In order to make the whistle work, a minimum pressure is required. Below this pressure the air will go through the windway without producing any sound (except the noise of the flowing air). Above this threshold, increasing the pressure will increase the sound level and will also slightly increase the pitch. But there is a maximum pressure that, when exceeded, will make the fundamental frequency disappear and the pitch jump to a much higher frequency. The whistle is said to be over-blown.
The whistle described here has a minimum working pressure around 0.5 bar and overblows at about 6.5 bars. It uses about 2 l/s of air at 6 bars and produces a sound level of 116 dBA at a distance of 1 m.
Listen to this chime whistle: chimewhistle.wav (1,981,348 bytes).
I showed my homebrew chime steam whistle to a friend of mine who works for the Swiss railways and is a real train enthusiast: he was very interested told me he should have a real one somewhere. He came back a few weeks later with the one showed in the picture below.

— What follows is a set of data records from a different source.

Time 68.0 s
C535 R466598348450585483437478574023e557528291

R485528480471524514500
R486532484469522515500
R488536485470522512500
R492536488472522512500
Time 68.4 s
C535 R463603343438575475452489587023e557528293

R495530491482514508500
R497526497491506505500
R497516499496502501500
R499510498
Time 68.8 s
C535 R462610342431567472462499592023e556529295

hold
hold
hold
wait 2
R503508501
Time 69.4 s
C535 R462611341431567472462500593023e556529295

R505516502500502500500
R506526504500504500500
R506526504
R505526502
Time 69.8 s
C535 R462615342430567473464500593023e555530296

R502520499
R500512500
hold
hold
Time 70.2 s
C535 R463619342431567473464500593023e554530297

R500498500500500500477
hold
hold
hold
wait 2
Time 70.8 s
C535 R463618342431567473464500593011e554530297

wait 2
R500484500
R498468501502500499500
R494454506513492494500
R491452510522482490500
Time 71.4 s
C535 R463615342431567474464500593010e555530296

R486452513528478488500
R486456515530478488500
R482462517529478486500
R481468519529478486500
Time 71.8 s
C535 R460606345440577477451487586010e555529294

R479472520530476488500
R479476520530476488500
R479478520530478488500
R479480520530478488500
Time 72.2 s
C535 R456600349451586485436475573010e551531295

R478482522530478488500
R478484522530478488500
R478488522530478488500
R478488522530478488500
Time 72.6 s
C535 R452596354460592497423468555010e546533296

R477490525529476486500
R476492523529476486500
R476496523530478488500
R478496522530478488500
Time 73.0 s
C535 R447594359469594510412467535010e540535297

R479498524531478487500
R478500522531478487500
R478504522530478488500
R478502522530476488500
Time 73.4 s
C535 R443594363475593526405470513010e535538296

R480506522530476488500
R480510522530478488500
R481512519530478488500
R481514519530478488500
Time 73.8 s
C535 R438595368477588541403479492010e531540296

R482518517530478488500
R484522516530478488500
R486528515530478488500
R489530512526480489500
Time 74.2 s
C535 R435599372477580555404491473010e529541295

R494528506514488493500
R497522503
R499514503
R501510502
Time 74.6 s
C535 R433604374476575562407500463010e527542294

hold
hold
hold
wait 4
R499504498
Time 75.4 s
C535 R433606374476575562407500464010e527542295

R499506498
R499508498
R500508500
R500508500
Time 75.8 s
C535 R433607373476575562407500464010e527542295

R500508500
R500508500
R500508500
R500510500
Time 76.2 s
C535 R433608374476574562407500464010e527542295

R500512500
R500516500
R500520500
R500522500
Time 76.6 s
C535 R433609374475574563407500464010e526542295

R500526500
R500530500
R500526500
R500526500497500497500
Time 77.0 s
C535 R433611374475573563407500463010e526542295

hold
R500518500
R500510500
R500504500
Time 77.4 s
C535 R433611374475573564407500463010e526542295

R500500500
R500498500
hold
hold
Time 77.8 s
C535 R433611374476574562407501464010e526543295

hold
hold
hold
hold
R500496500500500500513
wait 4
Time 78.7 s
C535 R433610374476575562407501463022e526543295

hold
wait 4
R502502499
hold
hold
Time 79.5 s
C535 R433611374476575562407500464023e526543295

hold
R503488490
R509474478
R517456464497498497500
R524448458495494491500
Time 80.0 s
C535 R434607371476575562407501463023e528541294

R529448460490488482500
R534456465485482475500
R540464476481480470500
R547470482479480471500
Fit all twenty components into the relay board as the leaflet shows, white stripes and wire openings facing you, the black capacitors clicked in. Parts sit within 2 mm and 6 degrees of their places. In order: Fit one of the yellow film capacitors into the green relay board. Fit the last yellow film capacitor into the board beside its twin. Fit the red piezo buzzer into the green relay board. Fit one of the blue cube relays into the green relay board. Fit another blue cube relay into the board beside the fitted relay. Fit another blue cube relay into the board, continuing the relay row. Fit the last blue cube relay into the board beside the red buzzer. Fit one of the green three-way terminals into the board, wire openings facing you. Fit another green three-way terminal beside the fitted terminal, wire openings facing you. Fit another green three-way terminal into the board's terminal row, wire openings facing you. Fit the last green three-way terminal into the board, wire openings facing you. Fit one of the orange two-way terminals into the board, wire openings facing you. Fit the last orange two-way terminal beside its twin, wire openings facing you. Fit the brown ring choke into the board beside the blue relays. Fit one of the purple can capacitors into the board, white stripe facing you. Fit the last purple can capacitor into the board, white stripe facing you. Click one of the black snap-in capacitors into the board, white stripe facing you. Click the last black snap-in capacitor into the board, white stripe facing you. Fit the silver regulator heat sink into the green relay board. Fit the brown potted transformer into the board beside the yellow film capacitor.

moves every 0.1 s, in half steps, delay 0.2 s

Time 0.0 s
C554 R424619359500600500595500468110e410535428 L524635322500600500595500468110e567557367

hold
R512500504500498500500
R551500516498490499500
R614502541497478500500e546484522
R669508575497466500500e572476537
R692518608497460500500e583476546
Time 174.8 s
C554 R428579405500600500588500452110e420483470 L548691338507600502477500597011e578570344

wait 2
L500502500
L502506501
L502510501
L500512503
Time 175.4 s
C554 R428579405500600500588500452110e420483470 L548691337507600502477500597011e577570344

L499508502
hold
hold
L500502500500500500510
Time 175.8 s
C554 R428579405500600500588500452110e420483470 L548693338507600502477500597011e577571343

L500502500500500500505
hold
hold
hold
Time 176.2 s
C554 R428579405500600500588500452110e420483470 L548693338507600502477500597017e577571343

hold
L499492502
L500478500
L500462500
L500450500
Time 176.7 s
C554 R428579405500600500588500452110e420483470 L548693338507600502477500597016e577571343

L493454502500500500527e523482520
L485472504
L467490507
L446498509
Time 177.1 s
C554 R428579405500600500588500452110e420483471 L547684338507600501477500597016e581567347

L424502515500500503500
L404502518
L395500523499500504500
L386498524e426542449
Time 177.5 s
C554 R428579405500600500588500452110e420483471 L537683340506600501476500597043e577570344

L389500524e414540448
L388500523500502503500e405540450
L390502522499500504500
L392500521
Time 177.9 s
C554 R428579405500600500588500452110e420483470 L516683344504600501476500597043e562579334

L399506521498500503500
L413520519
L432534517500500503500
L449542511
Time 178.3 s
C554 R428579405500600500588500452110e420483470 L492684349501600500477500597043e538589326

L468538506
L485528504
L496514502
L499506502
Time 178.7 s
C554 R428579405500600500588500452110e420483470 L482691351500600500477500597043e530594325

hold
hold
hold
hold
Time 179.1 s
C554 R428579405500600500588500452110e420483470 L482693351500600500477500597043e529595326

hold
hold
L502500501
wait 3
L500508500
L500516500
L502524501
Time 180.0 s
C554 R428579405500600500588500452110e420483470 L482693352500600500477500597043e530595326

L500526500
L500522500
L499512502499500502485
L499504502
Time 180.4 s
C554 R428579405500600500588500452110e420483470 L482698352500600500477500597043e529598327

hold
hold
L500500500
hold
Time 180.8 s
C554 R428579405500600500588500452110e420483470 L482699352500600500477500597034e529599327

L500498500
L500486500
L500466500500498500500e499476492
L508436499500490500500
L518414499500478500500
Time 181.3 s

It's a compressed air whistle mounted on electric locomotives. It's made with brass: casted, machined and than polished. It's about 20 cm high and weight about 2.7 kg: a really nice piece. It can disassembled in four parts as shown in the pictures below.
The windway is circular and the mouth occupies the whole circumference. The resonator is short and wide, is ball shaped and is held in place by a rod in its axis as usual in many many whistles. According to my friend, the pressure of the compressed air supply on these kind of locomotive is something around 8 to 10 bars, but when connected to a small compressor we couldn't make it work at the first try. All we got was just the beginning of a very weak whistle followed by the noise of the escaping air. The problem with these devices is that they require a very high airflow. The diameter of the feed pipe (3/4") gives an idea of what kind of air supply was installed on the locomotive. When fed with a small hobby compressor which as a small diameter output connection, as soon the air start to flow the pressure drops and the sound vanishes. In order to make it work, it was necessary to install a large diameter ball-valve directly on the tank. 1/2" was the maximum we could fit. With this we could make it whistle, but the 24 liters of air at 8 bar are just enough for a half a second tone... The measured sound level was 120 dB(A) at 1 m distance.
Watch the movie: steamwhistle.mp4 (515,205 bytes, 12 s, H264, 640 x 360, 24 fps).